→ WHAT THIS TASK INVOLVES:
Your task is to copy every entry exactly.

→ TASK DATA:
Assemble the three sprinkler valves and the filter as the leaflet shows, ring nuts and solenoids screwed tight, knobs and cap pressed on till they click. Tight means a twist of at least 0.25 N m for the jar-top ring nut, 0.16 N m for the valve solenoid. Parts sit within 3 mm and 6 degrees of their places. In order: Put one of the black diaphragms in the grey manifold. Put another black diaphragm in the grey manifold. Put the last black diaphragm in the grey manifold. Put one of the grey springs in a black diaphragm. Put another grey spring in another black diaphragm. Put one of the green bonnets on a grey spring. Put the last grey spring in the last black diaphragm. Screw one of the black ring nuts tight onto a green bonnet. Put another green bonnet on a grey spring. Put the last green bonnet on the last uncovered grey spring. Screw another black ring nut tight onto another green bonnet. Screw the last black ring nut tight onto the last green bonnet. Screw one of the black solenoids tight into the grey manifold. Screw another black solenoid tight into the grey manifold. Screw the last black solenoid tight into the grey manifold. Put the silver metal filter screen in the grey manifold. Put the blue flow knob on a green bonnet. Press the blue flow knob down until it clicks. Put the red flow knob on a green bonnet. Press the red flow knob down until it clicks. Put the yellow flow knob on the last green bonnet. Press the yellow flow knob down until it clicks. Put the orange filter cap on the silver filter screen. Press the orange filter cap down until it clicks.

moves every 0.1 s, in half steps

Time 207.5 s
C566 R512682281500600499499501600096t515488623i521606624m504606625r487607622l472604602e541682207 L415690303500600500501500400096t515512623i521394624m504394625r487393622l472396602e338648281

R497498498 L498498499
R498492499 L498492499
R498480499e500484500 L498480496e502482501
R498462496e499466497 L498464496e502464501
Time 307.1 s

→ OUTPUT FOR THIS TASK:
Assemble the three sprinkler valves and the filter as the leaflet shows, ring nuts and solenoids screwed tight, knobs and cap pressed on till they click. Tight means a twist of at least 0.25 N m for the jar-top ring nut, 0.16 N m for the valve solenoid. Parts sit within 3 mm and 6 degrees of their places. In order: Put one of the black diaphragms in the grey manifold. Put another black diaphragm in the grey manifold. Put the last black diaphragm in the grey manifold. Put one of the grey springs in a black diaphragm. Put another grey spring in another black diaphragm. Put one of the green bonnets on a grey spring. Put the last grey spring in the last black diaphragm. Screw one of the black ring nuts tight onto a green bonnet. Put another green bonnet on a grey spring. Put the last green bonnet on the last uncovered grey spring. Screw another black ring nut tight onto another green bonnet. Screw the last black ring nut tight onto the last green bonnet. Screw one of the black solenoids tight into the grey manifold. Screw another black solenoid tight into the grey manifold. Screw the last black solenoid tight into the grey manifold. Put the silver metal filter screen in the grey manifold. Put the blue flow knob on a green bonnet. Press the blue flow knob down until it clicks. Put the red flow knob on a green bonnet. Press the red flow knob down until it clicks. Put the yellow flow knob on the last green bonnet. Press the yellow flow knob down until it clicks. Put the orange filter cap on the silver filter screen. Press the orange filter cap down until it clicks.

moves every 0.1 s, in half steps

Time 207.5 s
C566 R512682281500600499499501600096t515488623i521606624m504606625r487607622l472604602e541682207 L415690303500600500501500400096t515512623i521394624m504394625r487393622l472396602e338648281

R497498498 L498498499
R498492499 L498492499
R498480499e500484500 L498480496e502482501
R498462496e499466497 L498464496e502464501
Time 307.1 s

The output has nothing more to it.